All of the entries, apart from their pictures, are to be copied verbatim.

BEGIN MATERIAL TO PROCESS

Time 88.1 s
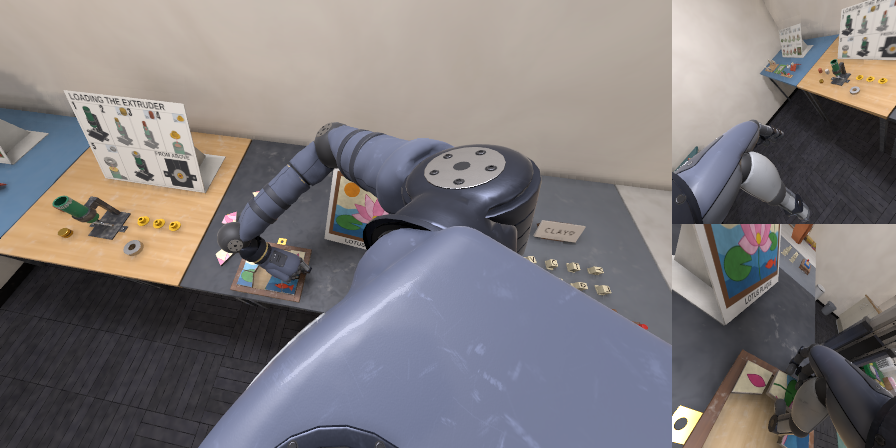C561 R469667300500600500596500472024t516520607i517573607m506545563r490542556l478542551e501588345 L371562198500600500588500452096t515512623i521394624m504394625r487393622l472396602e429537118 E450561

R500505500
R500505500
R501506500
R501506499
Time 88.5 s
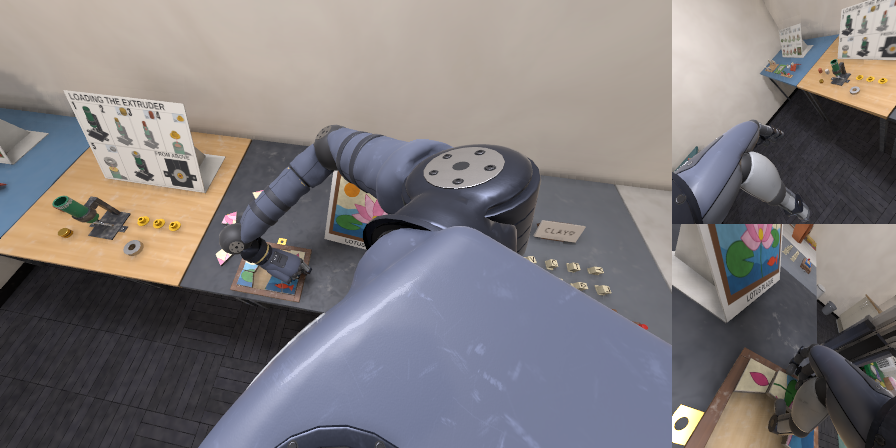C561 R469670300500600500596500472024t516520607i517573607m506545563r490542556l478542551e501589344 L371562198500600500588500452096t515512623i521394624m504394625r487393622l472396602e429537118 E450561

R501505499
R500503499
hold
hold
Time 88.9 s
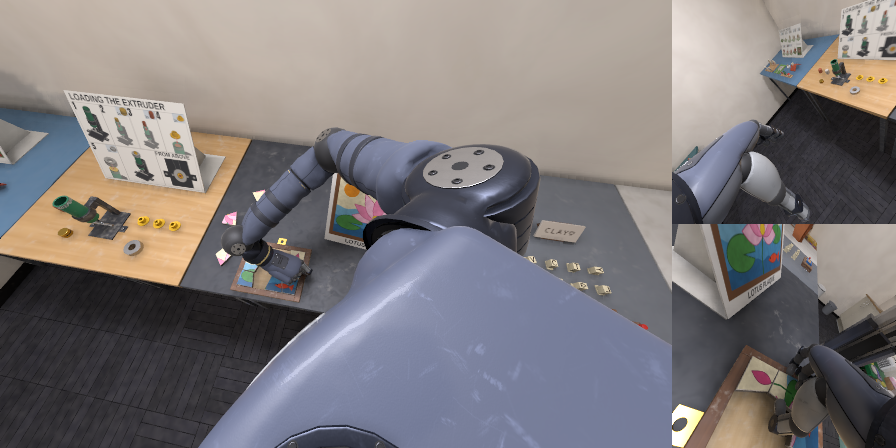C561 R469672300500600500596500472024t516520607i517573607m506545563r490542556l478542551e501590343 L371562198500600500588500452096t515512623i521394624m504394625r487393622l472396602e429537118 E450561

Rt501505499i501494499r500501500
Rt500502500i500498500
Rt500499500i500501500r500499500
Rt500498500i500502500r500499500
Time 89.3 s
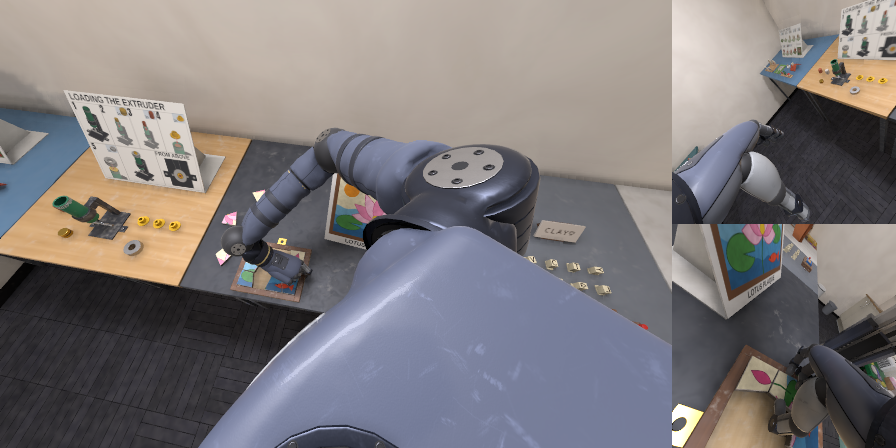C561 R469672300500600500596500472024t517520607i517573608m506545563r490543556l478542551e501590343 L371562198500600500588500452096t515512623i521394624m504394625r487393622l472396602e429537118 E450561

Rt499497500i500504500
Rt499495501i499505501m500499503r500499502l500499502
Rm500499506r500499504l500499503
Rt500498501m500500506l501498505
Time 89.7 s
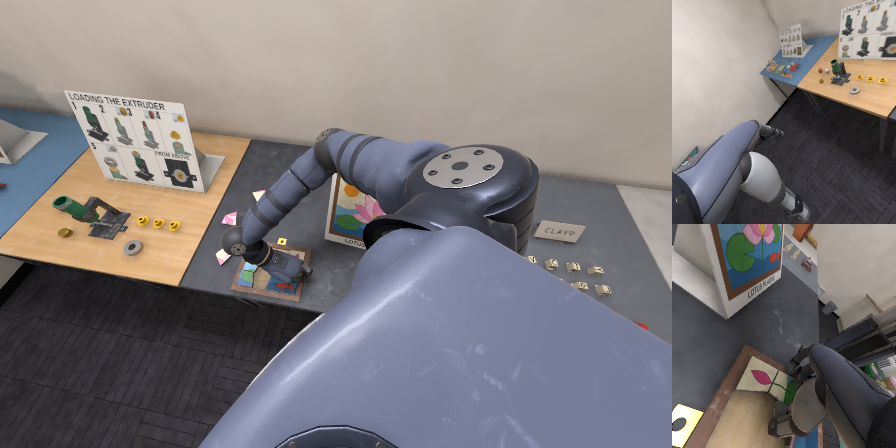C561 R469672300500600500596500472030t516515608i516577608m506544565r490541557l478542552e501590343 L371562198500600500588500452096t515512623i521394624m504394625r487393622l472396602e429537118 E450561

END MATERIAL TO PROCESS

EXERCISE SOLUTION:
Time 88.1 s
C561 R469667300500600500596500472024t516520607i517573607m506545563r490542556l478542551e501588345 L371562198500600500588500452096t515512623i521394624m504394625r487393622l472396602e429537118 E450561

R500505500
R500505500
R501506500
R501506499
Time 88.5 s
C561 R469670300500600500596500472024t516520607i517573607m506545563r490542556l478542551e501589344 L371562198500600500588500452096t515512623i521394624m504394625r487393622l472396602e429537118 E450561

R501505499
R500503499
hold
hold
Time 88.9 s
C561 R469672300500600500596500472024t516520607i517573607m506545563r490542556l478542551e501590343 L371562198500600500588500452096t515512623i521394624m504394625r487393622l472396602e429537118 E450561

Rt501505499i501494499r500501500
Rt500502500i500498500
Rt500499500i500501500r500499500
Rt500498500i500502500r500499500
Time 89.3 s
C561 R469672300500600500596500472024t517520607i517573608m506545563r490543556l478542551e501590343 L371562198500600500588500452096t515512623i521394624m504394625r487393622l472396602e429537118 E450561

Rt499497500i500504500
Rt499495501i499505501m500499503r500499502l500499502
Rm500499506r500499504l500499503
Rt500498501m500500506l501498505
Time 89.7 s
C561 R469672300500600500596500472030t516515608i516577608m506544565r490541557l478542552e501590343 L371562198500600500588500452096t515512623i521394624m504394625r487393622l472396602e429537118 E450561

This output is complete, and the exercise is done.